The religious community, and many politicians, were so upset by that ruling that they persuaded Congress to vote, by overwhelming margins, to pass the Religious Freedom Restoration Act to curb the power of government to impose significant burdens on religious practices. That Act, of course, could not overrule outright the Smith precedent because that decision was based on the Constitution, but it was Congress’s way of trying to narrow the impact of the precedent.
When the Court voted to hear a plea to act directly to scuttle the Smith decision, it signaled that the idea would get serious consideration. In the end, the controlling opinion written by Chief Justice Roberts said that the Court did not need to answer that question, since it applied customary Free Exercise principles in find that the city of Philadelphia policy was not a law that was generally enforced; city officials had considerable discretion to grant exemptions to others, but withheld such a release for
Catholic Social Services based on its religious beliefs.

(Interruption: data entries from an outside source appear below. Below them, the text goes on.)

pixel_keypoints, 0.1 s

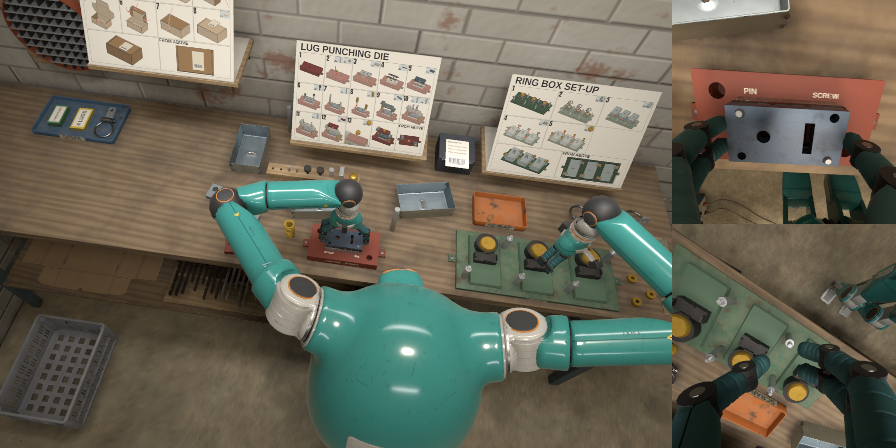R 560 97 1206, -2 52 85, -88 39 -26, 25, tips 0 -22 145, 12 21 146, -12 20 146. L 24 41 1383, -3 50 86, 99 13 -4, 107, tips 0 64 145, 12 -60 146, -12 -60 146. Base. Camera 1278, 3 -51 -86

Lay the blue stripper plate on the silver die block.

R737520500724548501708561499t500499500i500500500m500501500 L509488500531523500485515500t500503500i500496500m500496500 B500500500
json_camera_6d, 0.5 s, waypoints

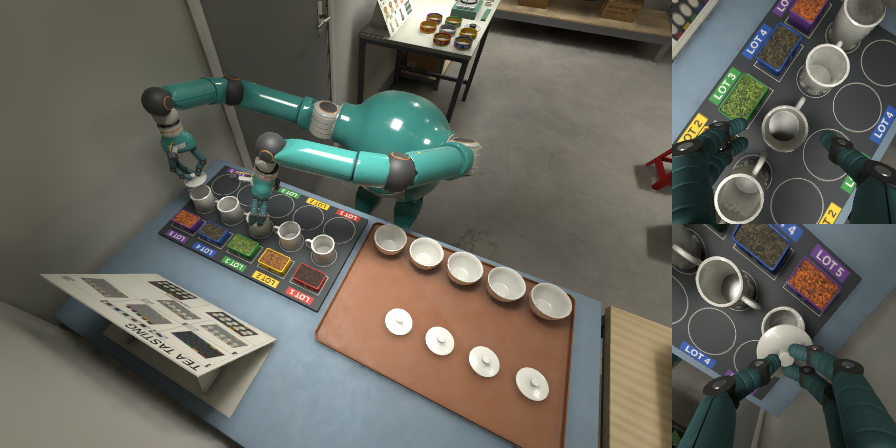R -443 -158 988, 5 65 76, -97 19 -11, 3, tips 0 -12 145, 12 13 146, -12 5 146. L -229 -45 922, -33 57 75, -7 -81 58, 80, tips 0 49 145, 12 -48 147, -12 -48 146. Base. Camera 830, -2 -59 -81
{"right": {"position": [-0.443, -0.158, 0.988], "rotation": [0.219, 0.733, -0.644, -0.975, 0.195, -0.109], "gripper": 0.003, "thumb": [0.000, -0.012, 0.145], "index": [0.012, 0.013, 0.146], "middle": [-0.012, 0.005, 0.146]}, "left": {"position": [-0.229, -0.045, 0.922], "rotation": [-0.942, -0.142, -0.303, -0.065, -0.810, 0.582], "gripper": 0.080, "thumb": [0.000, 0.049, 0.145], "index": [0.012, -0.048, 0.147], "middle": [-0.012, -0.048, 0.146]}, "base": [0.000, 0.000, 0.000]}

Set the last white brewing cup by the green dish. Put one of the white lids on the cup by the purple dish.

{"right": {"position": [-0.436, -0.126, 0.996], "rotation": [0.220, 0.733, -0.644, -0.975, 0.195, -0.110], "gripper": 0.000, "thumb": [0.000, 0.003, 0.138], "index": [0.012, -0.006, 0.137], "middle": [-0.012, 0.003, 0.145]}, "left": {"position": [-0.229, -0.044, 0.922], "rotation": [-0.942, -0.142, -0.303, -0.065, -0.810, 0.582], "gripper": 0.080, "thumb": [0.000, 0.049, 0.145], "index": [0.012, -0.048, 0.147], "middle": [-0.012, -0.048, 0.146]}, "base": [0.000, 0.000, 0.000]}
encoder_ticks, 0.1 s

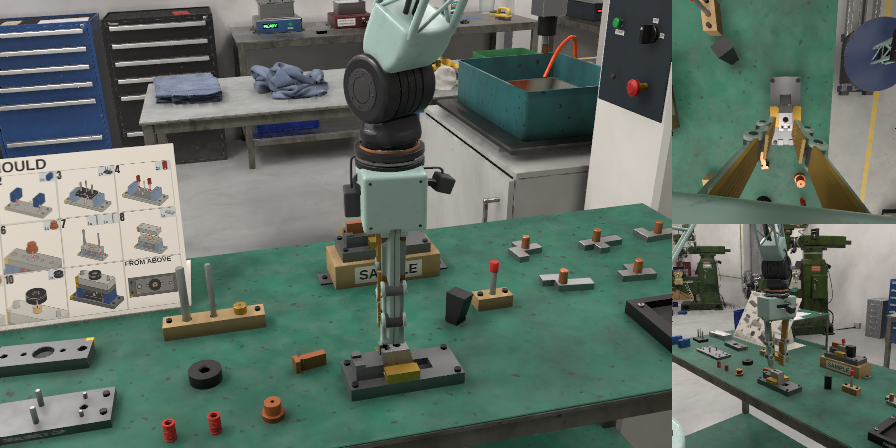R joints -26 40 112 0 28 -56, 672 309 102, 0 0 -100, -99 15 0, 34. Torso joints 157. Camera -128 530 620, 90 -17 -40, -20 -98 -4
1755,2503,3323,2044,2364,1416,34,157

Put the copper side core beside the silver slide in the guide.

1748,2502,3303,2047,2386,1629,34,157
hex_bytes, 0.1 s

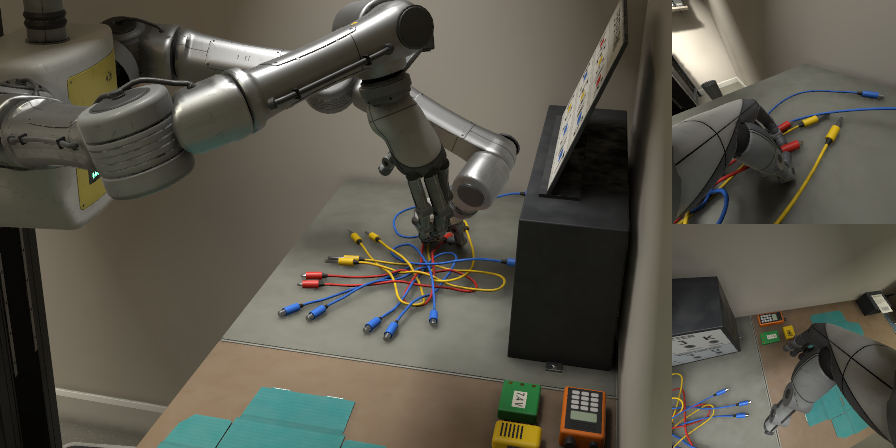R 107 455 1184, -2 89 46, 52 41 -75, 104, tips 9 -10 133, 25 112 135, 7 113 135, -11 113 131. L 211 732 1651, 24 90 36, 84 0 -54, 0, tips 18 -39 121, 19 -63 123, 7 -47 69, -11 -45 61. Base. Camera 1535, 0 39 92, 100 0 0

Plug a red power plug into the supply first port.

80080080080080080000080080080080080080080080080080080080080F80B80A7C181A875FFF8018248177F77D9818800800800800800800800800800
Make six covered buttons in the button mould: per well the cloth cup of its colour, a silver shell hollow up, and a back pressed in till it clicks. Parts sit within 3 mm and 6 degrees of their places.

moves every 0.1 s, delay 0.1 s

If a reader of Supreme Court opinions stopped with what Roberts had written, the decision in Fulton v. City of Philadelphia would not have seemed of great moment. It was another illustration that the current Court is increasingly sympathetic to “free exercise” claims of religious groups, as it showed, for example, in a series of recent rulings giving churches, synagogues and mosques exemption from strict state controls on gatherings during the coronavirus pandemic crisis.
But reading beyond the Chief Justice, there were 91 pages in the remainder of the opinions issued in the case. Justice Barrett, the Court’s newest members, wrote three pages saying that Smith probably was due for reconsideration, but just not in this case, and she was joined in full by Justice Kavanaugh and in part by Justice Breyer. Breyer’s partial support was a surprise, but it probably represented a gesture by one of the Court’s most senior members to give some comfort and potentially some restraining guidance to a rookie Justice. Her opinion put at least two votes in play for reopening the 1990 ruling.

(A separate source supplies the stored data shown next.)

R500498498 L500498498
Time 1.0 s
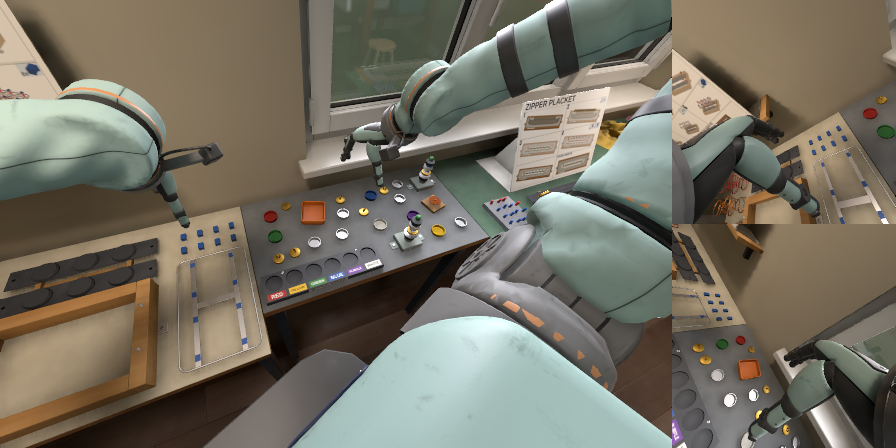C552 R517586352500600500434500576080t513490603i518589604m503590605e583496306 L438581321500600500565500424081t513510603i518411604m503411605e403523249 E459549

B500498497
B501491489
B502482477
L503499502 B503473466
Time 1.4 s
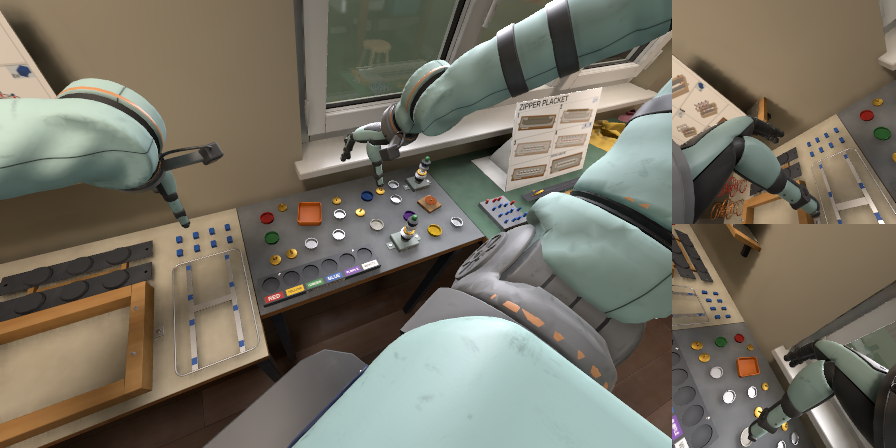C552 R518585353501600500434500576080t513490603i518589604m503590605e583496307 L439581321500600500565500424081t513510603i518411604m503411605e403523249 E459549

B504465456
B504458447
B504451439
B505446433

Three of the Court’s most conservative Justices – Samuel A. Alito, Jr., Neil M. Gorsuch and Clarence Thomas – jointly embraced a 77-page opinion written by Alito and a 11-page opinion by Gorsuch. The Alito opinion broadly canvassed religious history going back before the Constitution and it was a scathing challenge to the Smith ruling, and the Gorsuch opinion used heavy sarcasm in doing the same.
The Alito opinion would seem likely to be a starting point if the Court does again agree to decide whether to continue to follow the Smith case. In page and page, that opinion hints strongly at sweeping constitutional protection for religious practices, freeing such action of whatever type unless it explicitly is a threat to “the public peace” or to “safety.” It is not easy to imagine what kinds of laws government could pass that impacted religion that would be able to satisfy the Alito standard.
In short, the Free Exercise Clause might then be understood as an especially favored place under the Constitution, perhaps a significant breach in Jefferson’s “wall of separation.”